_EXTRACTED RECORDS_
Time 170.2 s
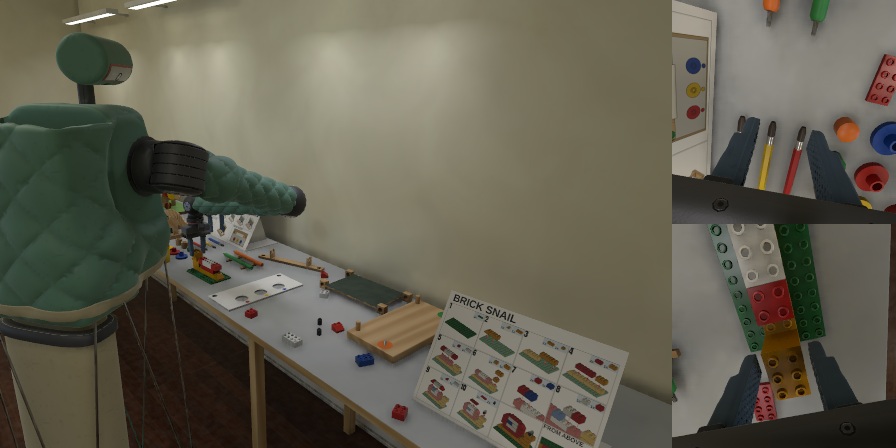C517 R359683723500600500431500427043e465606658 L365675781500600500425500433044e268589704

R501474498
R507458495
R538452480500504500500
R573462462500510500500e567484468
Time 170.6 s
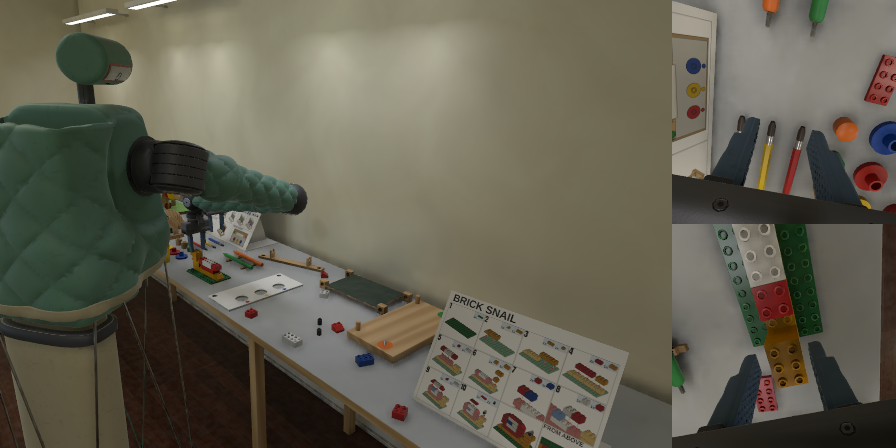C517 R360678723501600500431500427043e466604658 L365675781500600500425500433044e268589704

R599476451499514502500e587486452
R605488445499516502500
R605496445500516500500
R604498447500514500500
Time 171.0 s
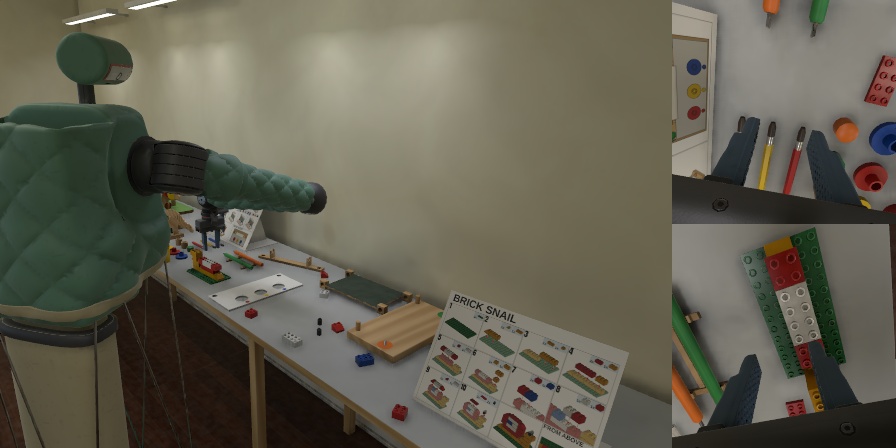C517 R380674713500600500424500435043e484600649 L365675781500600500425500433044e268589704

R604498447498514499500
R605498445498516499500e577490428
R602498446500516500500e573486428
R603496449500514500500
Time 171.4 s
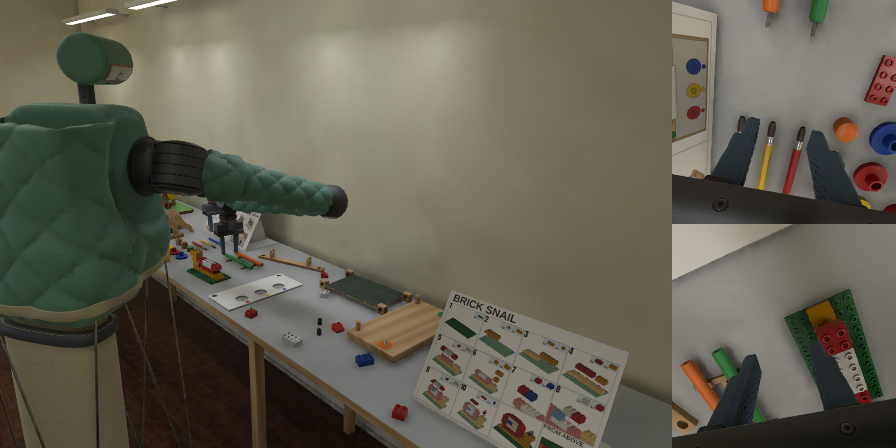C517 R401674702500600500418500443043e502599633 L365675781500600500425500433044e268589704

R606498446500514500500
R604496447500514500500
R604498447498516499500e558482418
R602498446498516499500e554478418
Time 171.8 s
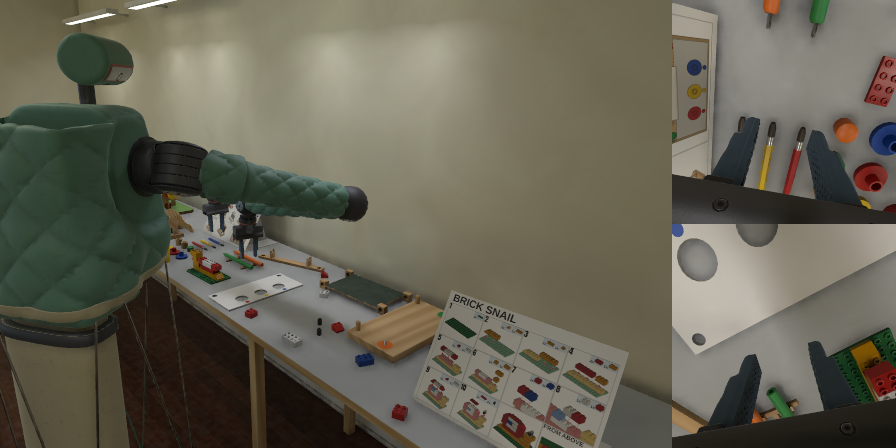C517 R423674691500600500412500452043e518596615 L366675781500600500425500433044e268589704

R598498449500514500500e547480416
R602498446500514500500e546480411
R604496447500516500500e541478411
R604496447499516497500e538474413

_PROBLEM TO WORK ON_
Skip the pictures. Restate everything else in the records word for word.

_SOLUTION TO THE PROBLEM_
Time 170.2 s
C517 R359683723500600500431500427043e465606658 L365675781500600500425500433044e268589704

R501474498
R507458495
R538452480500504500500
R573462462500510500500e567484468
Time 170.6 s
C517 R360678723501600500431500427043e466604658 L365675781500600500425500433044e268589704

R599476451499514502500e587486452
R605488445499516502500
R605496445500516500500
R604498447500514500500
Time 171.0 s
C517 R380674713500600500424500435043e484600649 L365675781500600500425500433044e268589704

R604498447498514499500
R605498445498516499500e577490428
R602498446500516500500e573486428
R603496449500514500500
Time 171.4 s
C517 R401674702500600500418500443043e502599633 L365675781500600500425500433044e268589704

R606498446500514500500
R604496447500514500500
R604498447498516499500e558482418
R602498446498516499500e554478418
Time 171.8 s
C517 R423674691500600500412500452043e518596615 L366675781500600500425500433044e268589704

R598498449500514500500e547480416
R602498446500514500500e546480411
R604496447500516500500e541478411
R604496447499516497500e538474413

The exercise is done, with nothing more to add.